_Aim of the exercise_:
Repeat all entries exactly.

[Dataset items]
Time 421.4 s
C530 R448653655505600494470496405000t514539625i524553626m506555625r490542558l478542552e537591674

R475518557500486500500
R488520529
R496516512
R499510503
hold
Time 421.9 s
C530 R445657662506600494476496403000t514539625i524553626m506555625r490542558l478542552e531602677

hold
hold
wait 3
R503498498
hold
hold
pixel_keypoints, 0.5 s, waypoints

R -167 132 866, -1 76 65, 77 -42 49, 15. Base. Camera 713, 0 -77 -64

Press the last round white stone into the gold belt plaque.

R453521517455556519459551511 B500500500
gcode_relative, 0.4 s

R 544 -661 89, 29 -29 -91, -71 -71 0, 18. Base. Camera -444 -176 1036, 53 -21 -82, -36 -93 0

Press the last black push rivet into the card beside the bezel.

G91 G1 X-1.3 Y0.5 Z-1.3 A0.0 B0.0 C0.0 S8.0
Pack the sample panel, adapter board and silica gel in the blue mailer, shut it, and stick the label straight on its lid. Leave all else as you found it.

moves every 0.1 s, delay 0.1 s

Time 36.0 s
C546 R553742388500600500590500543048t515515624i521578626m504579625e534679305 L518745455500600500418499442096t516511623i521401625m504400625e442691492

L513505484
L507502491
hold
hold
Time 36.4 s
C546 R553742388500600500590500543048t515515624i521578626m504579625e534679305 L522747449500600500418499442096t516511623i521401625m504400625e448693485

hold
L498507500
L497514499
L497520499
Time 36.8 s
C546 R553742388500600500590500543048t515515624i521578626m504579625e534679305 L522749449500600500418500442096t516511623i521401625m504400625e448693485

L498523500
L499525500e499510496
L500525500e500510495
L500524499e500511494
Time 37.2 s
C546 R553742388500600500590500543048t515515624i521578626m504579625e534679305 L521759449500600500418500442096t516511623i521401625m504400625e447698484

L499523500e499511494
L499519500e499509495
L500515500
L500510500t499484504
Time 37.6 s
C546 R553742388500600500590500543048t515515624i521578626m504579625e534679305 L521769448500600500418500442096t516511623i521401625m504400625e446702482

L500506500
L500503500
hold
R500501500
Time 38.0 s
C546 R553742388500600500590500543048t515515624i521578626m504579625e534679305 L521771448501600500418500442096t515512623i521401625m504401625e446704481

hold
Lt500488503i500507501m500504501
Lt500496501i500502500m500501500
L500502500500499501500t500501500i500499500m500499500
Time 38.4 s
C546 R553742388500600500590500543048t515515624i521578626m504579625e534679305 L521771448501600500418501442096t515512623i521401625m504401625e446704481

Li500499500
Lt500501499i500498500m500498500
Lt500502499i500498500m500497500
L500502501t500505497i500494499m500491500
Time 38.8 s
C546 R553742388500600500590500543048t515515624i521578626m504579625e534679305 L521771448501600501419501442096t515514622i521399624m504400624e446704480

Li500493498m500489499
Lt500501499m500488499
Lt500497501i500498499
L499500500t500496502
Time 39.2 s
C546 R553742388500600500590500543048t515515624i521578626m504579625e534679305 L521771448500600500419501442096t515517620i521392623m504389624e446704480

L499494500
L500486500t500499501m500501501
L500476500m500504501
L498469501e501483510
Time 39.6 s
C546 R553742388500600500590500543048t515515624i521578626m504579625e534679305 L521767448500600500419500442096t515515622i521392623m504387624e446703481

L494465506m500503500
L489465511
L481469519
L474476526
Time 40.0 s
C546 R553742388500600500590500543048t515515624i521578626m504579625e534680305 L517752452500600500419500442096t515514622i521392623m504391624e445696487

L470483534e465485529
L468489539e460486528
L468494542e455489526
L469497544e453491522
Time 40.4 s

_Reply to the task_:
Time 421.4 s
C530 R448653655505600494470496405000t514539625i524553626m506555625r490542558l478542552e537591674

R475518557500486500500
R488520529
R496516512
R499510503
hold
Time 421.9 s
C530 R445657662506600494476496403000t514539625i524553626m506555625r490542558l478542552e531602677

hold
hold
wait 3
R503498498
hold
hold
pixel_keypoints, 0.5 s, waypoints

R -167 132 866, -1 76 65, 77 -42 49, 15. Base. Camera 713, 0 -77 -64

Press the last round white stone into the gold belt plaque.

R453521517455556519459551511 B500500500
gcode_relative, 0.4 s

R 544 -661 89, 29 -29 -91, -71 -71 0, 18. Base. Camera -444 -176 1036, 53 -21 -82, -36 -93 0

Press the last black push rivet into the card beside the bezel.

G91 G1 X-1.3 Y0.5 Z-1.3 A0.0 B0.0 C0.0 S8.0
Pack the sample panel, adapter board and silica gel in the blue mailer, shut it, and stick the label straight on its lid. Leave all else as you found it.

moves every 0.1 s, delay 0.1 s

Time 36.0 s
C546 R553742388500600500590500543048t515515624i521578626m504579625e534679305 L518745455500600500418499442096t516511623i521401625m504400625e442691492

L513505484
L507502491
hold
hold
Time 36.4 s
C546 R553742388500600500590500543048t515515624i521578626m504579625e534679305 L522747449500600500418499442096t516511623i521401625m504400625e448693485

hold
L498507500
L497514499
L497520499
Time 36.8 s
C546 R553742388500600500590500543048t515515624i521578626m504579625e534679305 L522749449500600500418500442096t516511623i521401625m504400625e448693485

L498523500
L499525500e499510496
L500525500e500510495
L500524499e500511494
Time 37.2 s
C546 R553742388500600500590500543048t515515624i521578626m504579625e534679305 L521759449500600500418500442096t516511623i521401625m504400625e447698484

L499523500e499511494
L499519500e499509495
L500515500
L500510500t499484504
Time 37.6 s
C546 R553742388500600500590500543048t515515624i521578626m504579625e534679305 L521769448500600500418500442096t516511623i521401625m504400625e446702482

L500506500
L500503500
hold
R500501500
Time 38.0 s
C546 R553742388500600500590500543048t515515624i521578626m504579625e534679305 L521771448501600500418500442096t515512623i521401625m504401625e446704481

hold
Lt500488503i500507501m500504501
Lt500496501i500502500m500501500
L500502500500499501500t500501500i500499500m500499500
Time 38.4 s
C546 R553742388500600500590500543048t515515624i521578626m504579625e534679305 L521771448501600500418501442096t515512623i521401625m504401625e446704481

Li500499500
Lt500501499i500498500m500498500
Lt500502499i500498500m500497500
L500502501t500505497i500494499m500491500
Time 38.8 s
C546 R553742388500600500590500543048t515515624i521578626m504579625e534679305 L521771448501600501419501442096t515514622i521399624m504400624e446704480

Li500493498m500489499
Lt500501499m500488499
Lt500497501i500498499
L499500500t500496502
Time 39.2 s
C546 R553742388500600500590500543048t515515624i521578626m504579625e534679305 L521771448500600500419501442096t515517620i521392623m504389624e446704480

L499494500
L500486500t500499501m500501501
L500476500m500504501
L498469501e501483510
Time 39.6 s
C546 R553742388500600500590500543048t515515624i521578626m504579625e534679305 L521767448500600500419500442096t515515622i521392623m504387624e446703481

L494465506m500503500
L489465511
L481469519
L474476526
Time 40.0 s
C546 R553742388500600500590500543048t515515624i521578626m504579625e534680305 L517752452500600500419500442096t515514622i521392623m504391624e445696487

L470483534e465485529
L468489539e460486528
L468494542e455489526
L469497544e453491522
Time 40.4 s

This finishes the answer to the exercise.